The following sections will show how to:

  • parse a Excel formulas;

  • load, compile, and execute a Excel workbook;

  • extract a sub-model from a Excel workbook;

  • add a custom function.

Parsing formula

An example how to parse and execute an Excel formula is the following:

>>> import formulas
>>> func = formulas.Parser().ast('=(1 + 1) + B3 / A2')[1].compile()
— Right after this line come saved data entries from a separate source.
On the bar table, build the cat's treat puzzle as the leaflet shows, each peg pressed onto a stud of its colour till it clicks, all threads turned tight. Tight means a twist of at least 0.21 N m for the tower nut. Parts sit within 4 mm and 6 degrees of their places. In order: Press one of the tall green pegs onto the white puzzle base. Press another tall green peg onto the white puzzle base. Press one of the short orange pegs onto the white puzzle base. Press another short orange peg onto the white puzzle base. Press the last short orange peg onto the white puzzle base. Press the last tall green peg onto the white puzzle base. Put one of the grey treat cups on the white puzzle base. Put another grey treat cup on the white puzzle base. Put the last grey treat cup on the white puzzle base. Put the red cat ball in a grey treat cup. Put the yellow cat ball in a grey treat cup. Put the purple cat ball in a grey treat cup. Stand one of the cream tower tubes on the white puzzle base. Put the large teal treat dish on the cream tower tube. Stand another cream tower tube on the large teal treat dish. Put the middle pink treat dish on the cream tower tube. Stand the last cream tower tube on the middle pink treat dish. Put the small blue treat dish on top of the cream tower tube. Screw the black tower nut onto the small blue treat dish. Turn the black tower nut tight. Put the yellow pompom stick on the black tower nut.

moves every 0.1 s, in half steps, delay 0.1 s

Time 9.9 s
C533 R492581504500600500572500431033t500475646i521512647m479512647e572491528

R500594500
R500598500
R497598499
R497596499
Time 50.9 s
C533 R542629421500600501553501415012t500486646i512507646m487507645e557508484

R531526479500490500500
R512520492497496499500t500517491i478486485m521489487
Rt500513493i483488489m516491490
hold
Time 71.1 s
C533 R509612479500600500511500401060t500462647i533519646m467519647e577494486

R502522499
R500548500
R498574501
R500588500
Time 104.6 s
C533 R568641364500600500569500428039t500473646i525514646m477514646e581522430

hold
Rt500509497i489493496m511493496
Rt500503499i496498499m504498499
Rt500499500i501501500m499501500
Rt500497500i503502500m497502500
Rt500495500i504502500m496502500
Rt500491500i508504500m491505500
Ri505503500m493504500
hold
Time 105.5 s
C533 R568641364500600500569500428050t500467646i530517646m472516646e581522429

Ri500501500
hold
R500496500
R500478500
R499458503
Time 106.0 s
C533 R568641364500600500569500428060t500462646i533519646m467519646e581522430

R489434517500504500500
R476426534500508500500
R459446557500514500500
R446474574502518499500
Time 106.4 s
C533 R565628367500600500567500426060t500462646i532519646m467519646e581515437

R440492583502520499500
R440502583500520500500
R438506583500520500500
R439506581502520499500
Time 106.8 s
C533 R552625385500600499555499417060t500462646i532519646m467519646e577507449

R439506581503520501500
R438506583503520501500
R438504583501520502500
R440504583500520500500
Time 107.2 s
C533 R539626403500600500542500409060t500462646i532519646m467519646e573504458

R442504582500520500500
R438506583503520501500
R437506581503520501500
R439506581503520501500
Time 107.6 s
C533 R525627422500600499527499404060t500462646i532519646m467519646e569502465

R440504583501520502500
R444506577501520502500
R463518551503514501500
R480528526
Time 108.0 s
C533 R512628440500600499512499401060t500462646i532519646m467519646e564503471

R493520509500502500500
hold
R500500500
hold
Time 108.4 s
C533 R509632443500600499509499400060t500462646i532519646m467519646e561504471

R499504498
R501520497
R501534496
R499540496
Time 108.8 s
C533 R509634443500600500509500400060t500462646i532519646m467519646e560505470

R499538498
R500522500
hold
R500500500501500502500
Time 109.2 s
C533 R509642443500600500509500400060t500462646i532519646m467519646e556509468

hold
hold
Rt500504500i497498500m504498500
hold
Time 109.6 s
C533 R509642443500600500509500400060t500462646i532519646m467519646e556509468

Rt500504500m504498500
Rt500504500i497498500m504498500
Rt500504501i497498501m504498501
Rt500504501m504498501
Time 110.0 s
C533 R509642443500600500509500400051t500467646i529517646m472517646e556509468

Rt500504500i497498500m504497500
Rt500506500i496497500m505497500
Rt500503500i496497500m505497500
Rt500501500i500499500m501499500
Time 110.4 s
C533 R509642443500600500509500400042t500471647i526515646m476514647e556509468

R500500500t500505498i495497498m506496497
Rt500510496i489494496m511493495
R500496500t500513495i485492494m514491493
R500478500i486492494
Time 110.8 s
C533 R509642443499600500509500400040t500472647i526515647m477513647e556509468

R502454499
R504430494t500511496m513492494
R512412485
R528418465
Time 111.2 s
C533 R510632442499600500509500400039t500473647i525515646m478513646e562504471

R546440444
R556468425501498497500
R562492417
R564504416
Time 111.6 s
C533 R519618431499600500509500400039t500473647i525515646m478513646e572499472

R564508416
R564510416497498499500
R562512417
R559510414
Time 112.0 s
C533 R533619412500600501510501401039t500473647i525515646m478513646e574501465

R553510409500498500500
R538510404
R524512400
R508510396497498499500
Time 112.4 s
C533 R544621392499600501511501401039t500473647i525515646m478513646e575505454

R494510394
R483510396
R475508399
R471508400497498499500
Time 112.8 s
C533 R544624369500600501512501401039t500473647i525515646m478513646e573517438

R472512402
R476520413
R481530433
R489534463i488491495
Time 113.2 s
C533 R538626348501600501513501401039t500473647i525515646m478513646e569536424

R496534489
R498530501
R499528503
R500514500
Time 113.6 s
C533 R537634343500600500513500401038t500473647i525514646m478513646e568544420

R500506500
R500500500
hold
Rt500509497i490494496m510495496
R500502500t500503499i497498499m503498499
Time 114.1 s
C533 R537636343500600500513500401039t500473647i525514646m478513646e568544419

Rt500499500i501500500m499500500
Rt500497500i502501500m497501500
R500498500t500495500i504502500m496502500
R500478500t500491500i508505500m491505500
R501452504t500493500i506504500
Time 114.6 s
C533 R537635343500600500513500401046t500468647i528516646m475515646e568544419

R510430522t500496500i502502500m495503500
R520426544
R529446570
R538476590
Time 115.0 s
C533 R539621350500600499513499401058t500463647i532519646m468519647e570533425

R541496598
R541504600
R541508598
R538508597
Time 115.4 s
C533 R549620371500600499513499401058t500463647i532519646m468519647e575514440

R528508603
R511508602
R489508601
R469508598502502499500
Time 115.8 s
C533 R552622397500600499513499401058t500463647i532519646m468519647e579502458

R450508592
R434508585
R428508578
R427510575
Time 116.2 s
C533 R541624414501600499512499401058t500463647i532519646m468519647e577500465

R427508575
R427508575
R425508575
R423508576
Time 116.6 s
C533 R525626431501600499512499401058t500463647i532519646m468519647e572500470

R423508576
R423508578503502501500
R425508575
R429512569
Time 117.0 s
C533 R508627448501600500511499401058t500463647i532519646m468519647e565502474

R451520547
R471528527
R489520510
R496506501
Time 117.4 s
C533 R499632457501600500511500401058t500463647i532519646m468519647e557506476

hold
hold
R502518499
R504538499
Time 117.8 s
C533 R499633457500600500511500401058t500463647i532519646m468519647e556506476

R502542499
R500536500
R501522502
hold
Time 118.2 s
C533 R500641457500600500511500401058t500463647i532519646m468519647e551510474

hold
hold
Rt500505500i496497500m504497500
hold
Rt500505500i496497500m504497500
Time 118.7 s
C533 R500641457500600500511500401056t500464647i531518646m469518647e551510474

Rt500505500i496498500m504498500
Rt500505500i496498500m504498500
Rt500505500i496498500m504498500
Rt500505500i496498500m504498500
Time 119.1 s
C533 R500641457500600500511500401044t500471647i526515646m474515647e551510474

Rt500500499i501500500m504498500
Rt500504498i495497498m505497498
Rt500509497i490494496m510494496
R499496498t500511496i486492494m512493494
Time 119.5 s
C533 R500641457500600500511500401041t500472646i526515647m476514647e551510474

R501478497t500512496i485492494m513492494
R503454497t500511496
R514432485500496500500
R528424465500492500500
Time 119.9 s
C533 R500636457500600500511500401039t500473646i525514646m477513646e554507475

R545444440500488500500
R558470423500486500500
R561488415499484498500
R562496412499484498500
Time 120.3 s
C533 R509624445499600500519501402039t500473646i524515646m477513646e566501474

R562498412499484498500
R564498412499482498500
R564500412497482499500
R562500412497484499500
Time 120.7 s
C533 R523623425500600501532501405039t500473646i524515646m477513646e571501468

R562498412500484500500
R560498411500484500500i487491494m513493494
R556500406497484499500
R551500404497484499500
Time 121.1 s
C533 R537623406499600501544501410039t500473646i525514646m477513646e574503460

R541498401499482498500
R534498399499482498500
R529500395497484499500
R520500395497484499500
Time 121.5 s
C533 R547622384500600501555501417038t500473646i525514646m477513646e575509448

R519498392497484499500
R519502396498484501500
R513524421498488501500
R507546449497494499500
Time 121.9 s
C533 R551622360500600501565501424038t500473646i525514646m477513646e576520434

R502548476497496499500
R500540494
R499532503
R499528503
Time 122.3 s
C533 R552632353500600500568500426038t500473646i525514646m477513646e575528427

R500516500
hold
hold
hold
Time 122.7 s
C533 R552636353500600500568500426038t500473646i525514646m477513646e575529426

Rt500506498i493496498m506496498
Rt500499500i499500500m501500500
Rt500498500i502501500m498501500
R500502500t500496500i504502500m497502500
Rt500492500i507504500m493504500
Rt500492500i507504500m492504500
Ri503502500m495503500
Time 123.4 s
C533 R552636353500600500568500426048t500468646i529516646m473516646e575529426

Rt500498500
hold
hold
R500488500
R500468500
To visualize formula model and get the input order you can do the following:

>>> list(func.inputs)
['A2', 'B3']
>>> func.plot(view=False)  # Set view=True to plot in the default browser.
SiteMap({=((1 + 1) + (B3 / A2)): SiteMap({})})

[graph]

Finally to execute the formula and plot the workflow:

>>> func(1, 5)
Array(7.0, dtype=object)
>>> func.plot(workflow=True, view=False)  # Set view=True to plot in the default browser.
SiteMap({=((1 + 1) + (B3 / A2)): SiteMap({})})

[graph]

Excel workbook

An example how to load, calculate, and write an Excel workbook is the following:

>>> import formulas
>>> fpath, dir_output = 'excel.xlsx', 'output'
>>> xl_model = formulas.ExcelModel().loads(fpath).finish()
>>> xl_model.calculate()
Solution(...)
>>> xl_model.write(dirpath=dir_output)
{'EXCEL.XLSX': {Book: <openpyxl.workbook.workbook.Workbook ...>}}
Tip: If you have or could have circular references, add

circular=True to finish method.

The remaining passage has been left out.